Democrats should wait for the Harvard wordsmith in the White House to eventually come up with the right language for this new debate over equal access for American women to health care services. Mark Twain said, in effect: The difference between any word and the right word is the difference between a lightning bug and lightning.  
The Democratic National Committee’s decision to unfurl the slogan “War on Women” to describe Obama’s fight with the Council of Catholic Bishops and their Republican followers is leaden melodrama.
It’s about as helpful as Hillary Clinton’s suggestion in 1998 that there was a “vast right-wing conspiracy” to get her husband when millions of Democrats as well as Republicans had pretty well figured out what made Bill Clinton and the Republicans get up in the morning. Their conflicting ambitions were beside the point.
The issue at hand is, amazingly, not the legal or civil rights of women, but, in the first instance, the reach of the Roman Catholic Church.

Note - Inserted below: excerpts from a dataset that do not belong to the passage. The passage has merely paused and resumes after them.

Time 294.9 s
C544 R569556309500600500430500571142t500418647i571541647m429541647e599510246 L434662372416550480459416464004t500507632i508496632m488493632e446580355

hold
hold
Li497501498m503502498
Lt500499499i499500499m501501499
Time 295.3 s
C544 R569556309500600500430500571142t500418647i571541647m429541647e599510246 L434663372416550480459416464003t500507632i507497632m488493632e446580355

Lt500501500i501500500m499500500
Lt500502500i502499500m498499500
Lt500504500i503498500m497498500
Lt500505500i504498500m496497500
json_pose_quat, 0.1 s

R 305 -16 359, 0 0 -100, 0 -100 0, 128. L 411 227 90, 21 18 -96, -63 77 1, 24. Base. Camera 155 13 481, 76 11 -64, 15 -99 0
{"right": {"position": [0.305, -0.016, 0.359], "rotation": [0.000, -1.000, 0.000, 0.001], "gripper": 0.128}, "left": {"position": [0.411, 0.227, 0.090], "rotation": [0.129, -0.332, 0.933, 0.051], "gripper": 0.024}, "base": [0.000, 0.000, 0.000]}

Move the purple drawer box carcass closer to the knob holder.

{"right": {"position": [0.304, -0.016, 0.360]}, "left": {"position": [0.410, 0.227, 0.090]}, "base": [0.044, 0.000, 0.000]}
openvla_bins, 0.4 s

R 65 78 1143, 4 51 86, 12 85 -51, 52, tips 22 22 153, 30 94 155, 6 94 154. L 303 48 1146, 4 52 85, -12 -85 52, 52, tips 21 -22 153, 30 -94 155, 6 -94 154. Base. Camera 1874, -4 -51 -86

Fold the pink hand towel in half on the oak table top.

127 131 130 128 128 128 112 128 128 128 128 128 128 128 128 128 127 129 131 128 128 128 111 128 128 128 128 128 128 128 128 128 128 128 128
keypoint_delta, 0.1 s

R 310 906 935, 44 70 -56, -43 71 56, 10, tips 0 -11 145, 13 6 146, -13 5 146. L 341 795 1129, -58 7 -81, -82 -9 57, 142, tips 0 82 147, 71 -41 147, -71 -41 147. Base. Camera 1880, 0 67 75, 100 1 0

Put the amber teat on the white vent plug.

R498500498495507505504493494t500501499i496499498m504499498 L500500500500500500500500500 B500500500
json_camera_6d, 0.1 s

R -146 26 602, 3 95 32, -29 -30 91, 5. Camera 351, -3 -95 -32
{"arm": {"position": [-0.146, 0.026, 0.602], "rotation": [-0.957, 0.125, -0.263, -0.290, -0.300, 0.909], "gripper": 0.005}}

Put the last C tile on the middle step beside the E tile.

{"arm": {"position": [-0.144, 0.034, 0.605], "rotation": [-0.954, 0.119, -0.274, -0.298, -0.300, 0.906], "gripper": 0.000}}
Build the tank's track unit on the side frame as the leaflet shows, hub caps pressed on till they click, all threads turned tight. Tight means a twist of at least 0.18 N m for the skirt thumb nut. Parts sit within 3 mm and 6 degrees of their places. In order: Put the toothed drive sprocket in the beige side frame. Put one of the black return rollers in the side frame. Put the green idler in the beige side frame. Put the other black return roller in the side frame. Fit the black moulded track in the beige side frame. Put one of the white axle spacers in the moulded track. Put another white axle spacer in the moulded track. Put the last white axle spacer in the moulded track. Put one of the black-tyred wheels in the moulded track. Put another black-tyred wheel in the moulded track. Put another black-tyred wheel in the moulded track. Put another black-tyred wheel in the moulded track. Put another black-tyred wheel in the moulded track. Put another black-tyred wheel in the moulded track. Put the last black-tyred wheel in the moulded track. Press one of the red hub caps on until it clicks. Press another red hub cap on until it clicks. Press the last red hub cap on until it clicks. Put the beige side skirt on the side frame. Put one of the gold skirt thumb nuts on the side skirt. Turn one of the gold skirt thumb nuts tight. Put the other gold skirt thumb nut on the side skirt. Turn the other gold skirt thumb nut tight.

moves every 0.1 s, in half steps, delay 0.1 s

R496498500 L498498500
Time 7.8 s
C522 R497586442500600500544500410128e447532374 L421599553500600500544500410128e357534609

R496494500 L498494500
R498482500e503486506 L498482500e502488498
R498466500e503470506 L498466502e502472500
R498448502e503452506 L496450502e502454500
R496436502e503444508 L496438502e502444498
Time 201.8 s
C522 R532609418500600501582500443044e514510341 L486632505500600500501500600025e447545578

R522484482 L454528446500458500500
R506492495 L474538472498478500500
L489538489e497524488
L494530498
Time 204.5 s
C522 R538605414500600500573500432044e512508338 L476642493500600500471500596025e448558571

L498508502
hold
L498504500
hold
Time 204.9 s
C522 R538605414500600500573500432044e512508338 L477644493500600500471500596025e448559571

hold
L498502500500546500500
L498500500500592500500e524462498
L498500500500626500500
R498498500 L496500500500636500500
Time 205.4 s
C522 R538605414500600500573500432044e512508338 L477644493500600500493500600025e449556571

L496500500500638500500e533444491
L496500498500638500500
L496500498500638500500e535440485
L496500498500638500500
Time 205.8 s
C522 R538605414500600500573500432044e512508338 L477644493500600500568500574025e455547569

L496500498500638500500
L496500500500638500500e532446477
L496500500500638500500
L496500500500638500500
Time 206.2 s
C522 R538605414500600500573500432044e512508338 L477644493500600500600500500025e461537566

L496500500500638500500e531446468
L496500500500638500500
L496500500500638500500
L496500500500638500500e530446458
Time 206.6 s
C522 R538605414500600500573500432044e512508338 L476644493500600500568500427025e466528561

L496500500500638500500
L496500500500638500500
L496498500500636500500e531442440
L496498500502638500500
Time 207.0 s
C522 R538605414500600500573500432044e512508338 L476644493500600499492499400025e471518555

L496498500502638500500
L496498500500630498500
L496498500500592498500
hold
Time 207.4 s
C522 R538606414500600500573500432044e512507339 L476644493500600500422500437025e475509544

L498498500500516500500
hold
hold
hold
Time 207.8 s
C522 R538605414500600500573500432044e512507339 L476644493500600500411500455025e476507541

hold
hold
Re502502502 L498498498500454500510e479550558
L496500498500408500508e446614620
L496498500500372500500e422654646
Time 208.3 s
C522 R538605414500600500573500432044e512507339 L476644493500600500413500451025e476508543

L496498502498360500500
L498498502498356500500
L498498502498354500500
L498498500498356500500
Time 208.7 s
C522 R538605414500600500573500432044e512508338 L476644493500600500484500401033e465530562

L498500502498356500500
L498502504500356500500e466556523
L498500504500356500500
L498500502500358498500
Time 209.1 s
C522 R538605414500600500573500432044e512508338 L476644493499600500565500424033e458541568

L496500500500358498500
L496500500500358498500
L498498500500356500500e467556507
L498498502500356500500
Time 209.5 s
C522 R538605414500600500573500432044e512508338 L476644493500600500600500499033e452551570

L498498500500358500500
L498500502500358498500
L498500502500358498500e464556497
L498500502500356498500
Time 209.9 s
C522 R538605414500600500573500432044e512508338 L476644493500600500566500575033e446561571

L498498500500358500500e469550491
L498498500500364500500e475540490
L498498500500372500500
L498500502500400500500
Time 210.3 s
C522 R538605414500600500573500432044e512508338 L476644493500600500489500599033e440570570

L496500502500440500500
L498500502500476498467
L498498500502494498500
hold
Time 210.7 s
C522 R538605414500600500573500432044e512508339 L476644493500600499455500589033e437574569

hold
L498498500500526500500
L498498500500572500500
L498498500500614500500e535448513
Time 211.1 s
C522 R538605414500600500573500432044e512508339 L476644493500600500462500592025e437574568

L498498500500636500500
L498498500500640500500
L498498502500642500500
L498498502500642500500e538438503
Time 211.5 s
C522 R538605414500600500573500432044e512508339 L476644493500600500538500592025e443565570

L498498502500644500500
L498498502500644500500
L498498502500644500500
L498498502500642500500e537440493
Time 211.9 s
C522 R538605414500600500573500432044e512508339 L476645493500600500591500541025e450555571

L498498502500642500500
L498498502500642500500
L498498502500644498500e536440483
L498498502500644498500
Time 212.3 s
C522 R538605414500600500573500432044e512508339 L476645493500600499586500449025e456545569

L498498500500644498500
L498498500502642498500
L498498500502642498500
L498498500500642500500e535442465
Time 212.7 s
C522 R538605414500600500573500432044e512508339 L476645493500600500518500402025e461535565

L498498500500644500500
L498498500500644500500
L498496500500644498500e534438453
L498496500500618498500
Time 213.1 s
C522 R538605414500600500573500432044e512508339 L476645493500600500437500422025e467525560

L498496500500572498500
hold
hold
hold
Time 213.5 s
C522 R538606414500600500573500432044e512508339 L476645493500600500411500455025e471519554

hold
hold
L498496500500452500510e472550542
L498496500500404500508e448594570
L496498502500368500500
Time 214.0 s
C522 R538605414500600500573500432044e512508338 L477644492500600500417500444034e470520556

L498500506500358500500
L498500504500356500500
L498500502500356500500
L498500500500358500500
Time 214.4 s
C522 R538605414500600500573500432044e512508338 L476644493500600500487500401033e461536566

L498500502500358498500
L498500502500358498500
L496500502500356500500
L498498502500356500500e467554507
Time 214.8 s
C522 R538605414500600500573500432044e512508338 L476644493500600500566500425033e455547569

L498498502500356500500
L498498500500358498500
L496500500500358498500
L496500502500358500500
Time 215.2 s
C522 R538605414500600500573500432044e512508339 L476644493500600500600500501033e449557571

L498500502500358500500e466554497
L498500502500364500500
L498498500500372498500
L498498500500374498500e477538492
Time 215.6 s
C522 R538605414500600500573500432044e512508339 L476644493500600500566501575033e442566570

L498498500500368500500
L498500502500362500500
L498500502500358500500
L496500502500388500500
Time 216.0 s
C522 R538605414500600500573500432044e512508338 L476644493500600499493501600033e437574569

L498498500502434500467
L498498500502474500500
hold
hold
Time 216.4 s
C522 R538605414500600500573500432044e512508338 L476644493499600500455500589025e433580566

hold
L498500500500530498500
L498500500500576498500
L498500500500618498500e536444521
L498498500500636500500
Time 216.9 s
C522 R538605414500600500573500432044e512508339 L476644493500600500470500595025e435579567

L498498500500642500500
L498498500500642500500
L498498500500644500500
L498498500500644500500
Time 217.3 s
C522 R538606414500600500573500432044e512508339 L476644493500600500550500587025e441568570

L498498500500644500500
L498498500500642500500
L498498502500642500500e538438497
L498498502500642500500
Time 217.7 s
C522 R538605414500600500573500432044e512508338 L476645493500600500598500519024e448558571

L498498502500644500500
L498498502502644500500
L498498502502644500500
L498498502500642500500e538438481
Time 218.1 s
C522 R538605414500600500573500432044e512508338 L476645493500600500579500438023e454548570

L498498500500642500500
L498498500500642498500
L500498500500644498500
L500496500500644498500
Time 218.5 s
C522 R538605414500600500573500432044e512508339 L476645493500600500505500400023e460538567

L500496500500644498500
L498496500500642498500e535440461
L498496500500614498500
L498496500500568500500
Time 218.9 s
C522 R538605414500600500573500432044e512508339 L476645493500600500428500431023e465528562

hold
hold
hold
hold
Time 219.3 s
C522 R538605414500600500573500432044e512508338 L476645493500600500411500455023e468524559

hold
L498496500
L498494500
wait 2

The Council of Catholic Bishops—with others in tow—is saying that they should be able to use the Church’s power as a secular employer as well as its power as a spiritual force to influence the private decisions of women. They are saying that the democratic state should not be able to mitigate the Church’s influence over those women by guaranteeing their access to financial assistance that will be available to other women outside the Church’s spiritual and material reach.  
America hasn’t had a war domestically for some time. Maybe, Obama has at least restarted an old one: the Protestant Reformation.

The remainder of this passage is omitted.